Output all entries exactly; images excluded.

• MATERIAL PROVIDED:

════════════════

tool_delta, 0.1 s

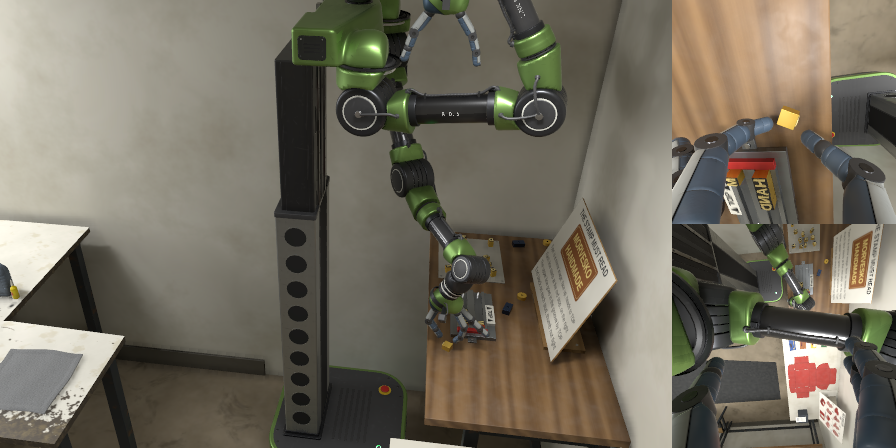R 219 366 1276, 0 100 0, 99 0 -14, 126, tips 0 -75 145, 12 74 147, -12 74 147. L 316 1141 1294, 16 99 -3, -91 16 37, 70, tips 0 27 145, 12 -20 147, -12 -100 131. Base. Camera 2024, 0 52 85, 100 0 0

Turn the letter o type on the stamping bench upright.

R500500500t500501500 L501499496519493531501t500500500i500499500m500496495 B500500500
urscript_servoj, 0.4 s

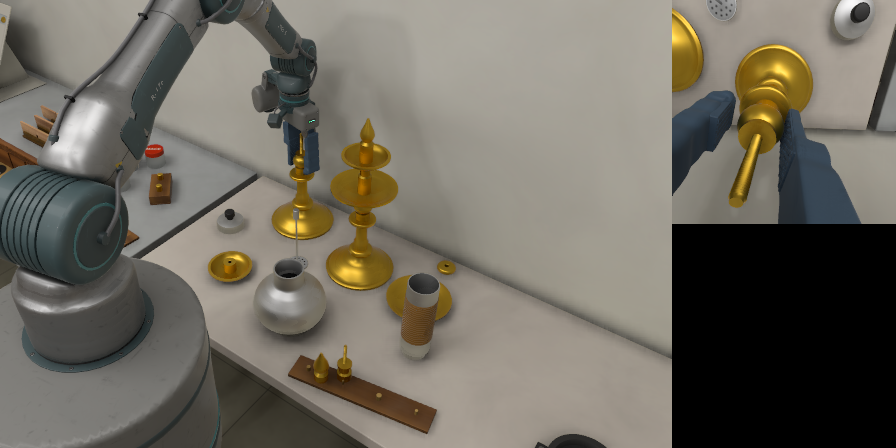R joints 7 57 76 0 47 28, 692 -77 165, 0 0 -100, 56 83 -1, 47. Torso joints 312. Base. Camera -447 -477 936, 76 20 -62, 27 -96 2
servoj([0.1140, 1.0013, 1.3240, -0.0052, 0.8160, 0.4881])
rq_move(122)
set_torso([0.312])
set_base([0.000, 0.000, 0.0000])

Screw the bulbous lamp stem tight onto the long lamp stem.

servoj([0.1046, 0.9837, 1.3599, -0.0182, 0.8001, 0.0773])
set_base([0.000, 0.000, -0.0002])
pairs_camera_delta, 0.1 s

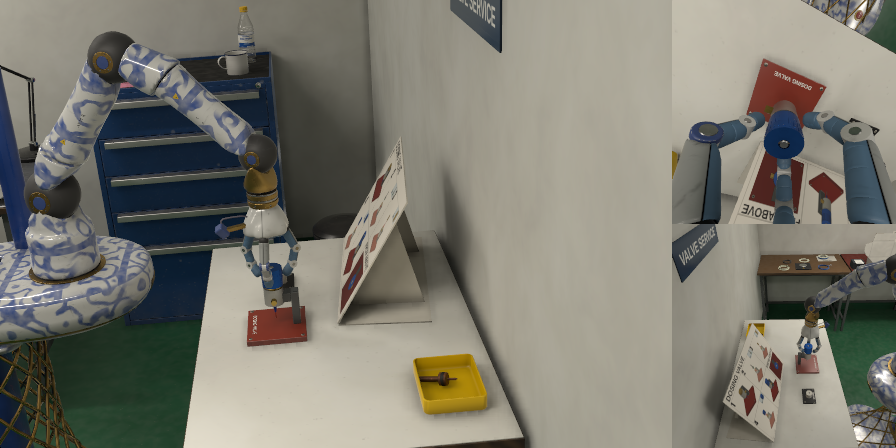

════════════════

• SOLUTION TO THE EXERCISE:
tool_delta, 0.1 s

R 219 366 1276, 0 100 0, 99 0 -14, 126, tips 0 -75 145, 12 74 147, -12 74 147. L 316 1141 1294, 16 99 -3, -91 16 37, 70, tips 0 27 145, 12 -20 147, -12 -100 131. Base. Camera 2024, 0 52 85, 100 0 0

Turn the letter o type on the stamping bench upright.

R500500500t500501500 L501499496519493531501t500500500i500499500m500496495 B500500500
urscript_servoj, 0.4 s

R joints 7 57 76 0 47 28, 692 -77 165, 0 0 -100, 56 83 -1, 47. Torso joints 312. Base. Camera -447 -477 936, 76 20 -62, 27 -96 2
servoj([0.1140, 1.0013, 1.3240, -0.0052, 0.8160, 0.4881])
rq_move(122)
set_torso([0.312])
set_base([0.000, 0.000, 0.0000])

Screw the bulbous lamp stem tight onto the long lamp stem.

servoj([0.1046, 0.9837, 1.3599, -0.0182, 0.8001, 0.0773])
set_base([0.000, 0.000, -0.0002])
pairs_camera_delta, 0.1 s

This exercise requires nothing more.